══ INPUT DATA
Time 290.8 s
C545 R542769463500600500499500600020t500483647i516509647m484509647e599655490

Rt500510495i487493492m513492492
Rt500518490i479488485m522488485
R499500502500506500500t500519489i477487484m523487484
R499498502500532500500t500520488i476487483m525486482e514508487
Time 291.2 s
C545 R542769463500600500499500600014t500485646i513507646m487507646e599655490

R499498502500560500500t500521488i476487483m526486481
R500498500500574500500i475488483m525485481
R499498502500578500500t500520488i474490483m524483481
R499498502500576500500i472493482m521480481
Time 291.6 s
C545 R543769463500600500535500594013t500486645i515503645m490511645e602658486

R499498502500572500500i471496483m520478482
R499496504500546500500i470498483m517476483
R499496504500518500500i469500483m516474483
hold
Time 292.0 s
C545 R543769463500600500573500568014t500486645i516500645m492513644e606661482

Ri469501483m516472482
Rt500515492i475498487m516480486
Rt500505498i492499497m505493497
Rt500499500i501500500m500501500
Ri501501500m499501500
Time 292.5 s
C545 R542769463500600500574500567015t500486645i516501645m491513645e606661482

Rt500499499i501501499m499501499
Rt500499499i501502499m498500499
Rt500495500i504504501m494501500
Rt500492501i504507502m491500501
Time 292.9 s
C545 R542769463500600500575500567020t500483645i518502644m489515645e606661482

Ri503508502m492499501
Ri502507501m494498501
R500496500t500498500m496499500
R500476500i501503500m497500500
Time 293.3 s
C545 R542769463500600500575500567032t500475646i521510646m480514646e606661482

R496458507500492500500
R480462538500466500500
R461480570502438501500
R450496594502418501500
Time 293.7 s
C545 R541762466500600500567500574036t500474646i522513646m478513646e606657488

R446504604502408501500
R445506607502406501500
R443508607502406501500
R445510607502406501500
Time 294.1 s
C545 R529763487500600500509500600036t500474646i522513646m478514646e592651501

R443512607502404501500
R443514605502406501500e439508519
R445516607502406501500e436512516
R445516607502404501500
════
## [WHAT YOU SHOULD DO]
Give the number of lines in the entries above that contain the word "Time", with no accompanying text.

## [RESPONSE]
9